To bridge this gap, the cache memory was invented.

It’s a form of Static RAM (SRAM) that can store data without needing to be constantly refreshed, unlike Dynamic RAM (DRAM) that constantly needs to be electrically refreshed and is used in RAM modules these days.

Being part of the CPU itself, it’s the fastest memory to be used in a computer. Its job is to copy common data/instructions from the RAM that it thinks the CPU is going to access soon.

After this, CPU always check the cache first for its required data before moving on to RAM memory.

L1, L2, and L3 Cache

The cache memory is itself divided into three different levels: L1, L2, and L3 cache.

L1 Cache

L1 cache is the fastest CPU cache out there and this is the place where the data/instructions, which CPU is about to use, are stored.

It’s measured in KB and its size varies from processor to processor.

For example, the L1 cache size is 64 KB per CPU core in AMD Ryzen 7 5800X. This 64 KB L1 cache is further divided into two parts: 32 KB instruction cache and 32 KB data cache.

Instruction cache stores the information about the operations/instructions the CPU should perform on data, while the data cache is used to store the data on which those operations will be performed.

L2 Cache

Next comes the L2 cache. It’s bigger but slower than L1 cache, this is where CPU searches for its required data/instructions if it can’t find them in L1 cache.

Unlike L1 cache, L2 cache is not divided into data and instruction caches and acts as a combined repository. Its size also varies from 256 KB to 8 MB depending on your processor. The Ryzen 7 5800X comes with 512 KB L2 cache per core (Total: 4 MB).
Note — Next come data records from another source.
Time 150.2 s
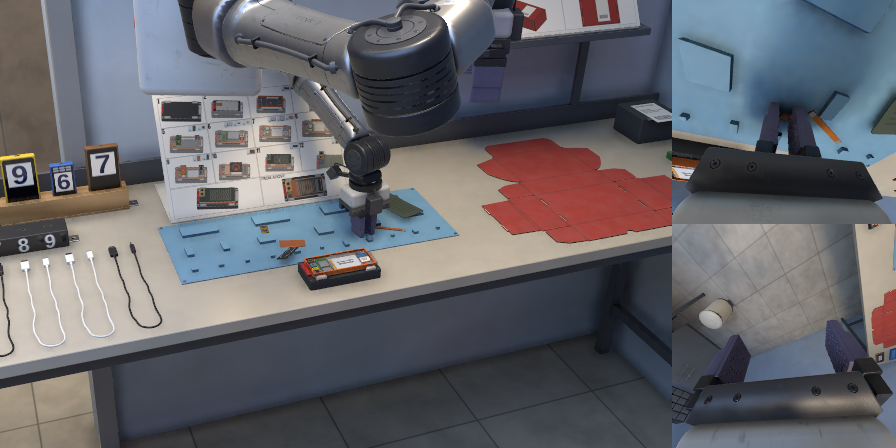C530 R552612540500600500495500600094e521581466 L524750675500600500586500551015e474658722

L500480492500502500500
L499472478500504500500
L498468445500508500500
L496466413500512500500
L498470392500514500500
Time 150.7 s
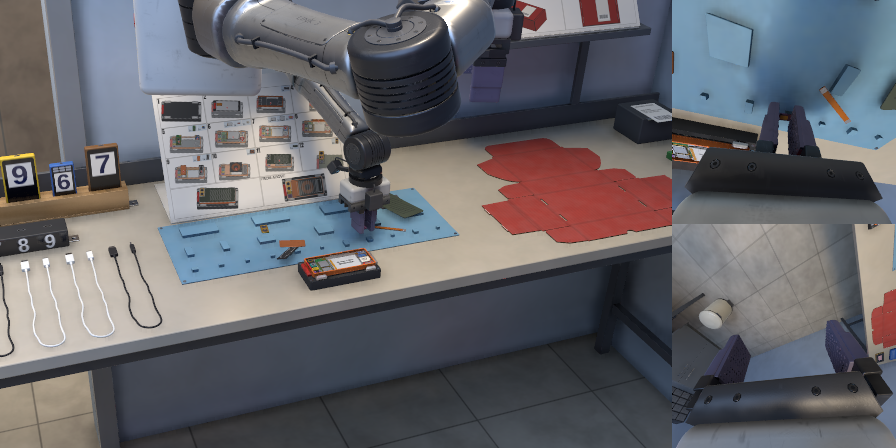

While slower than L1 cache, L2 cache is still 25 times faster than RAM memory.

L3 Cache

Lastly, we have the L3 (or Level 3) cache.
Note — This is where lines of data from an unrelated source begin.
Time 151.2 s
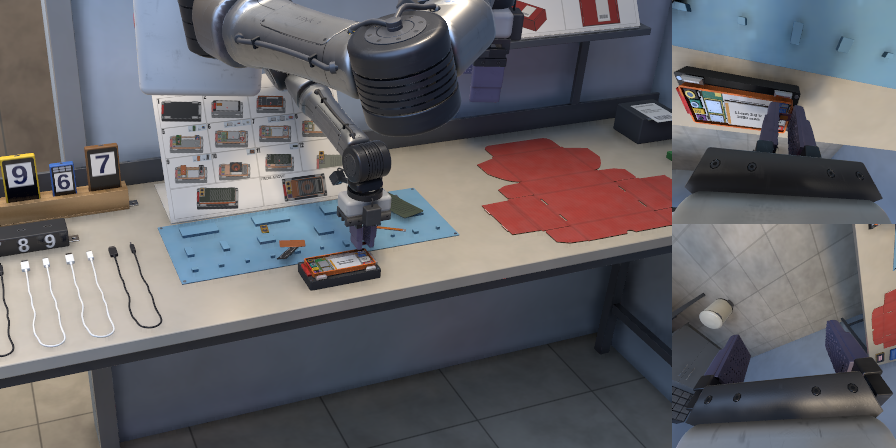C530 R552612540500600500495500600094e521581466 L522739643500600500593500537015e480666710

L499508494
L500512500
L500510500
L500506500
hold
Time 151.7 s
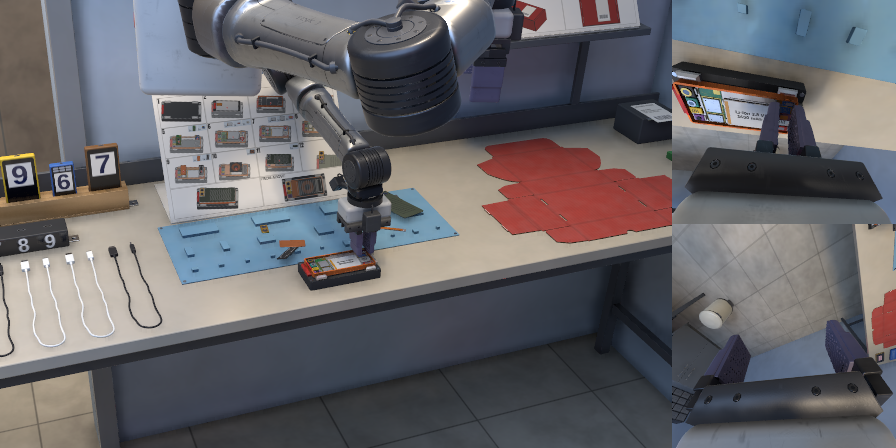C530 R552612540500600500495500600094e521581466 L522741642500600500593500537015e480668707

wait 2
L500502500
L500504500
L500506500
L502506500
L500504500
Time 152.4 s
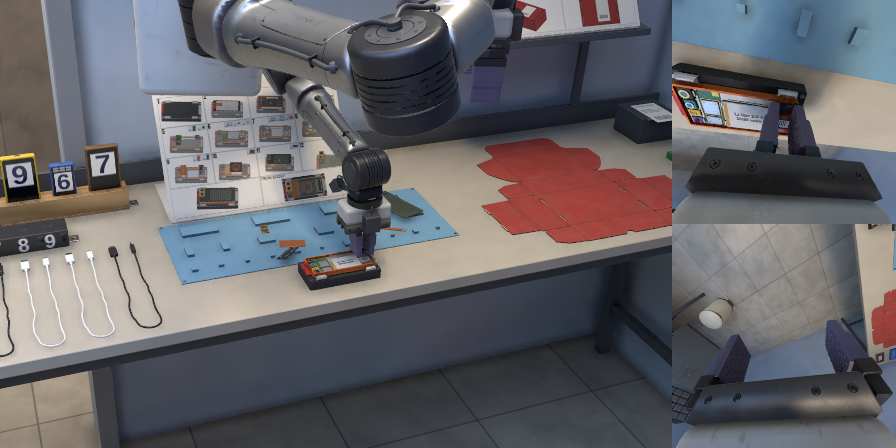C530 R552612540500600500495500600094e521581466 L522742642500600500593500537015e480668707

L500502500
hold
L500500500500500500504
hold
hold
This the last cache memory CPU searches before moving on to the main memory (RAM) of the computer.

Back in the days of single-core CPUs, L3 cache was a part of the motherboard. But now it’s available on the CPU itself, like L1 and L2 cache. Being on Level 3, this cache is slower than L2, but is significantly bigger in size.

Unlike L1 and L2 caches who each core gets one for its own, there’s only one L3 cache memory in a CPU and is shared among all of its cores. Mainstream processors such as 5600X and 5800X have 32 MB L3 cache, but some flagship desktop/server processors can have 64 MB L3 cache.

How CPU Cache Works

There are different types of memory inside a computer.
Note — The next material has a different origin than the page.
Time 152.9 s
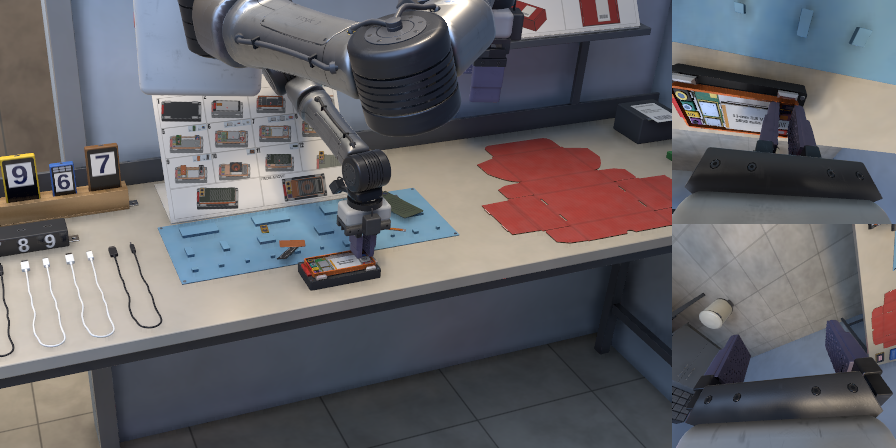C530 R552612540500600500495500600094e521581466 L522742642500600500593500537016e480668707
First, we have permanent storage devices like HDD and SSD that store our files, software, games, and OS. Next we have the main memory aka. RAM. This is a faster, short-term memory that retrieves data from the hard drive/SSD.

After this, the data goes from RAM to L3 cache, then from L3 cache to L2 cache, and lastly from L2 cache to L1 cache.

The CPU first searches for the data in L1, then L2, and then L3. If the CPU finds its data in any of those levels, it’s known as cache hit. But if it’s unable to do so, it accesses the RAM for the data, and this event is known as cache miss.

Modern CPUs have L1 cache hit rate of 95%-97%. But since L2 has significantly higher latency than L1, this 2% cache hit difference can result in 10% performance difference.

Does CPU Cache Affect Gaming

Yes, it does.

Gaming generally involves a lot of repetitive tasks that can be processed quicker if your processor has a bigger cache.

With that said, you can’t consider the cache size as a standalone specification as gaming performance depends on a lot of other factors as well, such as clock speed and number of cores.

Other than this, different CPUs have different cache implementation. Therefore, you can’t directly compare two CPUs only through their cache sizes.

Like most PC hardware components, CPUs are coming with better specs with each passing year, including their cache memory.

So, make sure to consider factors like clock speed, microarchitecture, and cores/threads count, in addition to the cache size, before purchasing any new CPU.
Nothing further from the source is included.